Children with computer

Today’s kids — tomorrow’s superheroes? Who knows? Image courtesy of stockimages at freedigitalphotos.net.

Being an everyday superhero doesn’t always take physical strength, like Superman or the Hulk. More often, it’s a case of what’s inside you mentally: a firm, unwavering sense of what’s right and what’s wrong and acting on those beliefs to make one person or many feel better about their own lives.

Once upon a time in Holland, there was a young girl called Hannah. Hannah had a good childhood friend, Annaliese. The two girls were neighbors from age 4 to age 13.

During World War II, the two girls witnessed the gradual changes in their country: people disappearing, food rationing, restrictive laws. Annaliese and her family vanished from their home and were in Switzerland. Hannah stayed busy taking care of her little sister Gabi (her mother had died in childbirth) and the rest of her family.

Then the knock came on their door. Hannah and her family were taken to a concentration camp. Hannah and Gabi were separated from the older members of her family and transferred to another camp. Hannah heard from someone else that Annaliese and other Dutch people were nearby but separated from her by a fence; Annaliese was not in Switzerland as all their neighbors had assumed. Risking exposure and a bullet, Hannah slipped out at night, met with Annaliese, and threw some socks and food to her. Hannah had to do this twice because another person hit Annaliese the first time and ran off with the supplies.

I admire Hannah for her bravery in giving comfort to her childhood friend, at the risk to her own life. Annaliese, who the world would come to know as the diarist Anne Frank, did not survive, but Hannah went on to have a good life as a mother and grandmother. To learn more about Hannah, read the book Memoirs of Anne Frank: Reflections of a Childhood Friend by Alison Leske Gold.

The world is full of everyday superheroes like this — Swedish diplomat Raoul Wallenberg, German student Sophie Scholl, Canadian train dispatcher Vince Coleman and firefighters come to mind — but they don’t always get enough attention. I have two particular people who are my superheroes. Both saw a need and did something about it.

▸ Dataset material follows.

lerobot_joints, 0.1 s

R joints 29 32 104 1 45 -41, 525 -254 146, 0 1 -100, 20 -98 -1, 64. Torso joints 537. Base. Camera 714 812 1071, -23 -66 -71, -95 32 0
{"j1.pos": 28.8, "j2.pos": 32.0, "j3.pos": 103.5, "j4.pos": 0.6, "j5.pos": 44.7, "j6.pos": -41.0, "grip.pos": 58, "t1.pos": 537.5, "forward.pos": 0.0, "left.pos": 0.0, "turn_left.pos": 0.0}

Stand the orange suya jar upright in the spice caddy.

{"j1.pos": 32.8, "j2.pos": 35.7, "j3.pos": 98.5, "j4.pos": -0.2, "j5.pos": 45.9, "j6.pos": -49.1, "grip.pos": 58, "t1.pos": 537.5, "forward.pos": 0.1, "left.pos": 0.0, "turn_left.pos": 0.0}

B. and K. helped me when I needed it most in the past 3 years. B. has an organization that helps hundreds of job hunters and I teach newbies how to use LinkedIn there. K. is the host of one of my tweetchats and has not only helped me but others, too.

I owe both of them and hope I can repay the favor one day. Or if I can’t pay them back, at least pay it forward to other people.

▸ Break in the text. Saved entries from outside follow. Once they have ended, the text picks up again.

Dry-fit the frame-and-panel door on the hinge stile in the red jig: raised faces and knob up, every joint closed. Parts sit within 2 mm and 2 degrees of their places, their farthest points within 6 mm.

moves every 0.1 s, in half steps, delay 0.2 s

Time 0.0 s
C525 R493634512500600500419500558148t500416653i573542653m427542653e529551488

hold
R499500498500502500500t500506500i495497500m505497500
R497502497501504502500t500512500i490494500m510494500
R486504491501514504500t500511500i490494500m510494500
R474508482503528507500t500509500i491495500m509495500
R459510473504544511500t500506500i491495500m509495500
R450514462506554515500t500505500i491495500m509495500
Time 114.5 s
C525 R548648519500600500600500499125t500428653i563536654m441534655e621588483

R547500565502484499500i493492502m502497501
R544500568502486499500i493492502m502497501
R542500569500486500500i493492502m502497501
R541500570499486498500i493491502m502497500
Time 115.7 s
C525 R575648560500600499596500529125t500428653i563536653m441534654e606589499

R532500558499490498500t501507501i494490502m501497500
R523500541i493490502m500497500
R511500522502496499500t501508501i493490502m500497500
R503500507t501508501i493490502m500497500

Video credit: xkkann on YouTube. Music: “Superhero” by Canadian singer Tim McMorris, who I’ve discovered with great delight. Tim has fantastic music; he’s worth a look on YouTube.




Filed under Writing

15 responses to “What it takes to be an everyday superhero

  1. Perhaps I’m just in a teary mood this morning, but this post brought me to tears. Your graciousness acknowledgement of your helpful friends is inspiring. I have long thought that we never say “Thank you” enough….Thank you for a lovely post!

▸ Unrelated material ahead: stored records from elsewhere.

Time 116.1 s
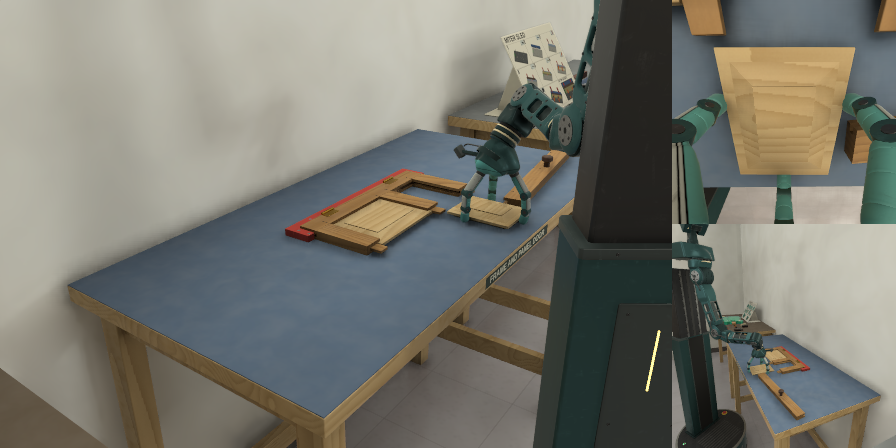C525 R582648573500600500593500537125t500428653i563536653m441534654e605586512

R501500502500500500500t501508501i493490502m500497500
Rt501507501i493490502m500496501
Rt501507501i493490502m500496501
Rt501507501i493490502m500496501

    • The Anne Frank book and the music by Tim McMorris started it. They got me thinking about how the ordinary, non-famous people deserve recognition for the things they do — whether it’s moving forward against many of life’s odds, extending a helping hand or in Hannah’s case, helping a friend even though she risked her own life.

      Tim’s music seemed like the perfect accompaniment.

  2. I have, myself, recently discovered a whole bunch of superheroes among my friends. I never would have guessed it.

  3. It often takes disaster to show the real heroes among our friends. This post made me cry too. Thank you for sharing.

  4. TBM

    It is amazing when you hear stories like this. Some really have strength, compassion, and heart no matter what.

  5. Unfortunately the anti-heroes get better press. Nice job of giving your friends some space.

  6. I firmly believe that if the media would focus more on the good actions of everyday people, the benefits to society would be enormous. These are the people who make good role models for children.